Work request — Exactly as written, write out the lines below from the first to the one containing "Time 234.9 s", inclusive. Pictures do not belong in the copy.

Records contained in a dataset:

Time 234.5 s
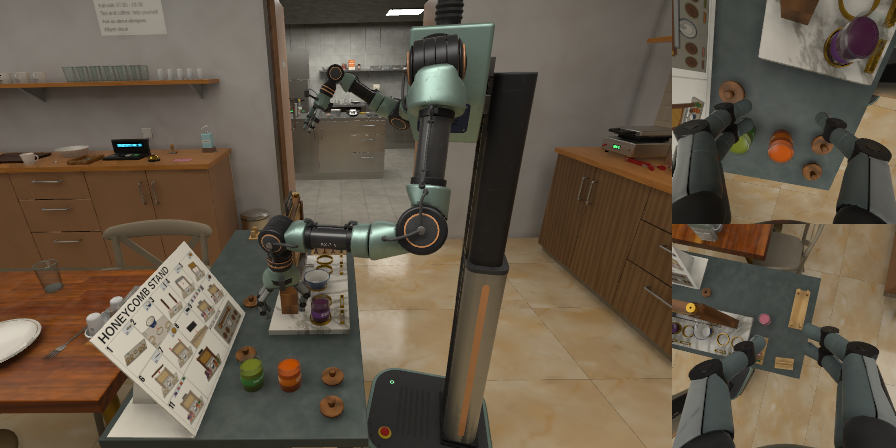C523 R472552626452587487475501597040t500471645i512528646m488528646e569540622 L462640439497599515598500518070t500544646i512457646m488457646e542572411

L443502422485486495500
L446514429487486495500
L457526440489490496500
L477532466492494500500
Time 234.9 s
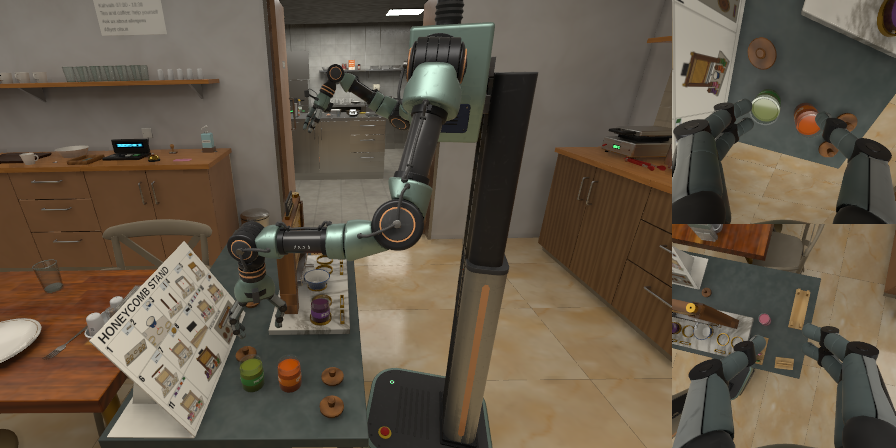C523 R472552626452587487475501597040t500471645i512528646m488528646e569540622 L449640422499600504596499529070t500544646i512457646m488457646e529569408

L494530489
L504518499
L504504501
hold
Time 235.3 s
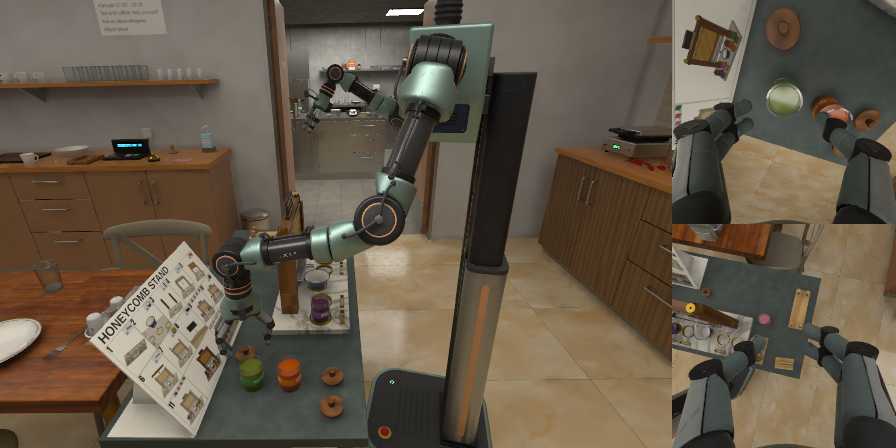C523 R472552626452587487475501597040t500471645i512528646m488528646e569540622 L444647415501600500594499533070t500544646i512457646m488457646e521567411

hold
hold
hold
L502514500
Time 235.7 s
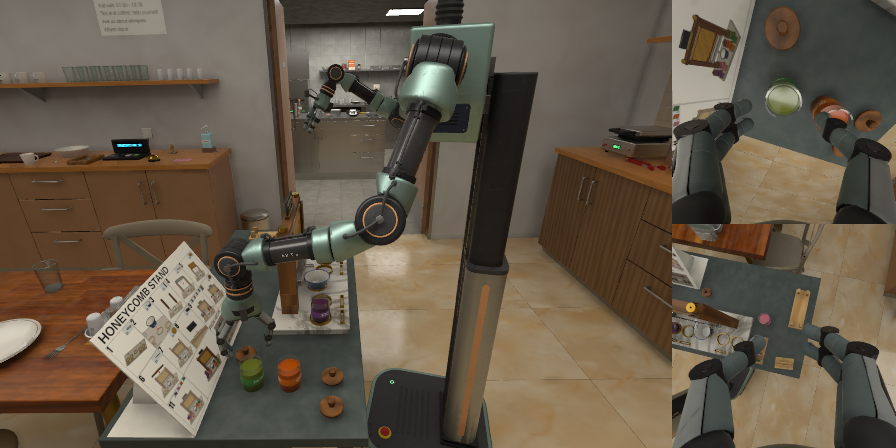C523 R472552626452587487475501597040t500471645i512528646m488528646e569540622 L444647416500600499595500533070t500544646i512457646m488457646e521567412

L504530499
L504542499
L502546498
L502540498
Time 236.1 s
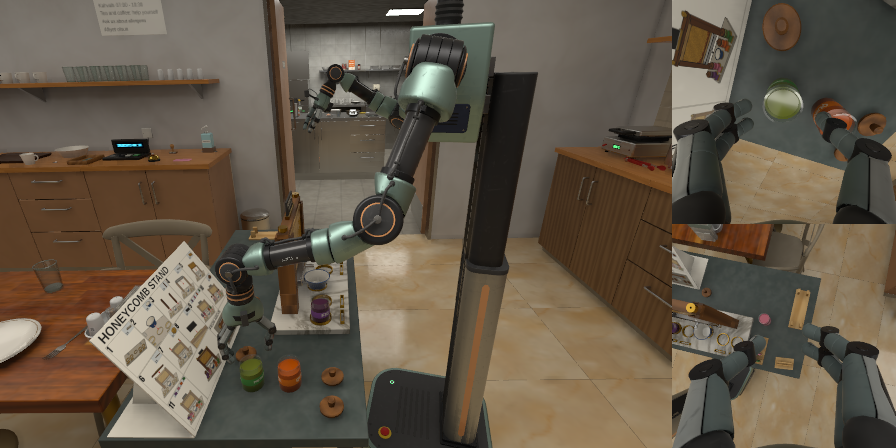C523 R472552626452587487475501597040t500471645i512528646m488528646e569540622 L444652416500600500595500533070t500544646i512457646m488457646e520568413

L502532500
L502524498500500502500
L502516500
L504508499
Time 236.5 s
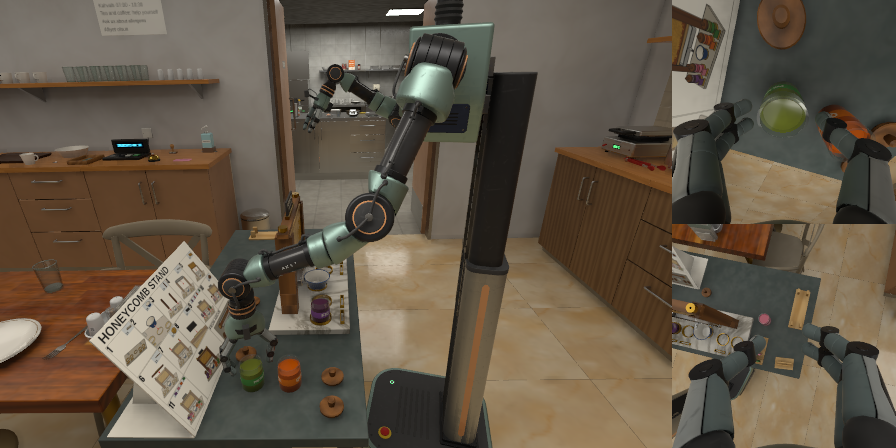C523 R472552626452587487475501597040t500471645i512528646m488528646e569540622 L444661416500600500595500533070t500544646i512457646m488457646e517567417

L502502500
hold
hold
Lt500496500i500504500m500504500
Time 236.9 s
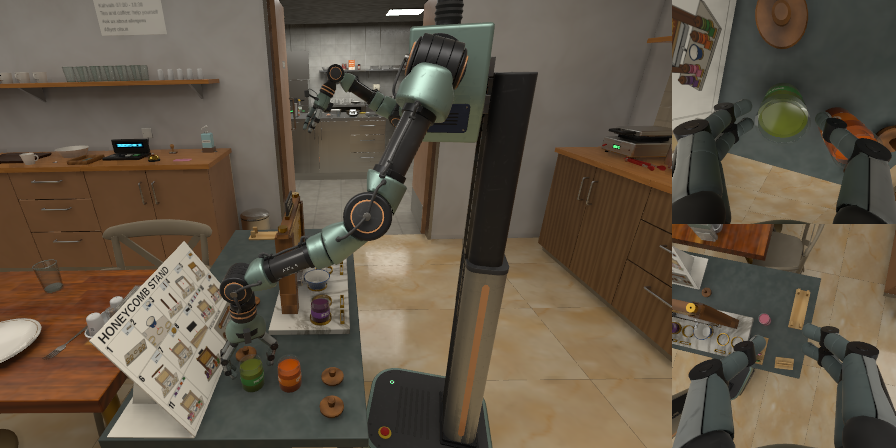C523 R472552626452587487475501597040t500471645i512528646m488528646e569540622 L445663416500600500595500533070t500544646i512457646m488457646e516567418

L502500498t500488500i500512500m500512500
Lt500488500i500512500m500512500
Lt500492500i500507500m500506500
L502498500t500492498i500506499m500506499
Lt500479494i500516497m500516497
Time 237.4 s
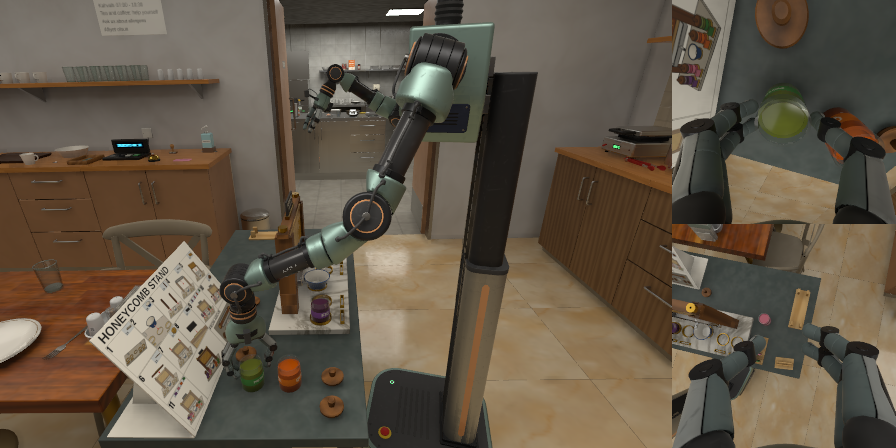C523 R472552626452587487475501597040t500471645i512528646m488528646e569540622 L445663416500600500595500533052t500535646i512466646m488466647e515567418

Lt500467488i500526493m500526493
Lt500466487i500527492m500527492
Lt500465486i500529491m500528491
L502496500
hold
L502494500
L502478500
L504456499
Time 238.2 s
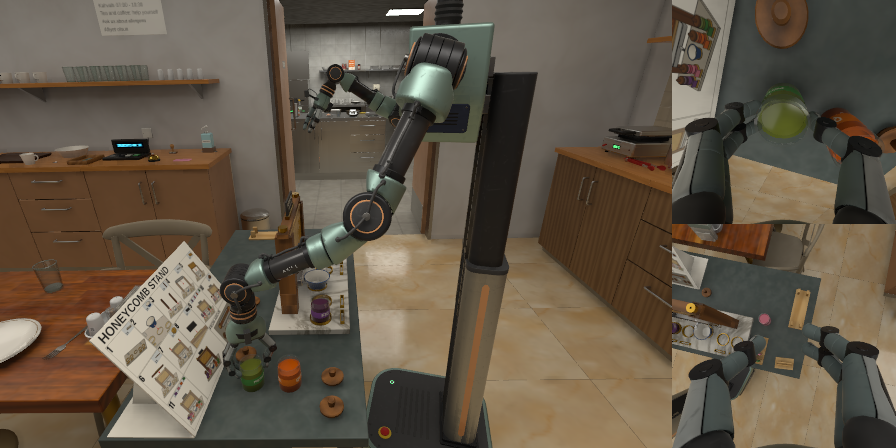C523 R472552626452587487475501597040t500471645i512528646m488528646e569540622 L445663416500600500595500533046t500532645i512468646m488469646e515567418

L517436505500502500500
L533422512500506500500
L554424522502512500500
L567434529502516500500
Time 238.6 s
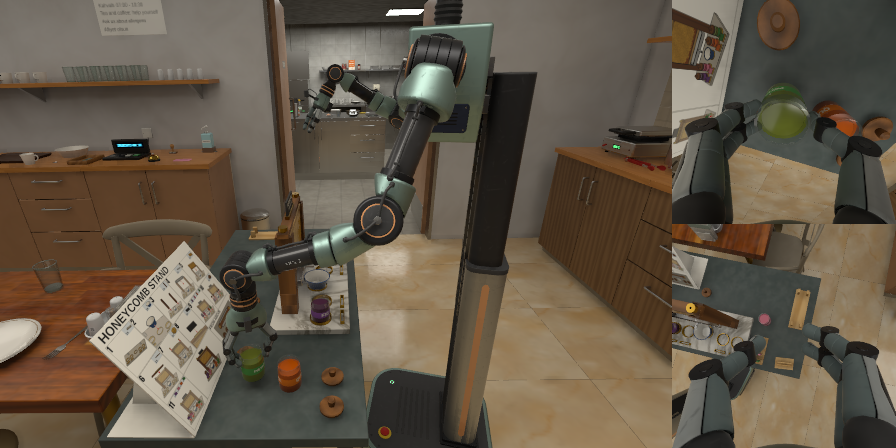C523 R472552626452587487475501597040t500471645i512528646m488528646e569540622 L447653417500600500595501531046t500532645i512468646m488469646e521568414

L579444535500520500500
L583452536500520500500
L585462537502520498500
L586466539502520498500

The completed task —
Time 234.5 s
C523 R472552626452587487475501597040t500471645i512528646m488528646e569540622 L462640439497599515598500518070t500544646i512457646m488457646e542572411

L443502422485486495500
L446514429487486495500
L457526440489490496500
L477532466492494500500
Time 234.9 s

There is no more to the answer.